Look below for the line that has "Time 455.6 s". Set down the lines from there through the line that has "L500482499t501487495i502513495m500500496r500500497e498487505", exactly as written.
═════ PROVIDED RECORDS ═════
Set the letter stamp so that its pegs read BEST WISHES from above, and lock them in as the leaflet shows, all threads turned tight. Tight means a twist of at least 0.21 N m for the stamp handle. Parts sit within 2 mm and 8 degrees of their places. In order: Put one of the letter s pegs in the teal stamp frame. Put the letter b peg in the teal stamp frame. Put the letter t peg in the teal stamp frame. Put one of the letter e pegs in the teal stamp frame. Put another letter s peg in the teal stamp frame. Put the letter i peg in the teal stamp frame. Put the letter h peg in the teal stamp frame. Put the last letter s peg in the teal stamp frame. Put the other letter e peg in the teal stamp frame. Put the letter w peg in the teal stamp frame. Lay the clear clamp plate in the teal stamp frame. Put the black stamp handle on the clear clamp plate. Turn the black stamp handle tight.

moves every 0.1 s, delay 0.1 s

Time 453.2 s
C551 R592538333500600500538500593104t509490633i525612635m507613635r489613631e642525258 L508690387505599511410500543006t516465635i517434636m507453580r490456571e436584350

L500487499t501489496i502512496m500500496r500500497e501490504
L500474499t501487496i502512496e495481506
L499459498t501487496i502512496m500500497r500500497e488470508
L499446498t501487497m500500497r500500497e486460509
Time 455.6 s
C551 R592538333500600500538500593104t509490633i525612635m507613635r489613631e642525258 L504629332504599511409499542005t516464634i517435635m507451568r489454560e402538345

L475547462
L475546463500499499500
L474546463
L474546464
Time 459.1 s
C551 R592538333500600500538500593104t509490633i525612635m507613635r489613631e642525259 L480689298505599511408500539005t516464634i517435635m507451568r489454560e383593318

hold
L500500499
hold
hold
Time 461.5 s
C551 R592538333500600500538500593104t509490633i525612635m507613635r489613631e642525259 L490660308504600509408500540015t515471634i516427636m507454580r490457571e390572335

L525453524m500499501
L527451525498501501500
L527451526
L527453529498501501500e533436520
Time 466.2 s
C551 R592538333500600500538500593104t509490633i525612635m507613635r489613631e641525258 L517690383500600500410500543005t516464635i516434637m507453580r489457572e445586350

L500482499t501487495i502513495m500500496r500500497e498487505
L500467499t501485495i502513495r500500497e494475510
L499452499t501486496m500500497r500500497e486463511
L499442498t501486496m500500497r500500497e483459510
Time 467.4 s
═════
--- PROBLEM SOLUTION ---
Time 455.6 s
C551 R592538333500600500538500593104t509490633i525612635m507613635r489613631e642525258 L504629332504599511409499542005t516464634i517435635m507451568r489454560e402538345

L475547462
L475546463500499499500
L474546463
L474546464
Time 459.1 s
C551 R592538333500600500538500593104t509490633i525612635m507613635r489613631e642525259 L480689298505599511408500539005t516464634i517435635m507451568r489454560e383593318

hold
L500500499
hold
hold
Time 461.5 s
C551 R592538333500600500538500593104t509490633i525612635m507613635r489613631e642525259 L490660308504600509408500540015t515471634i516427636m507454580r490457571e390572335

L525453524m500499501
L527451525498501501500
L527451526
L527453529498501501500e533436520
Time 466.2 s
C551 R592538333500600500538500593104t509490633i525612635m507613635r489613631e641525258 L517690383500600500410500543005t516464635i516434637m507453580r489457572e445586350

L500482499t501487495i502513495m500500496r500500497e498487505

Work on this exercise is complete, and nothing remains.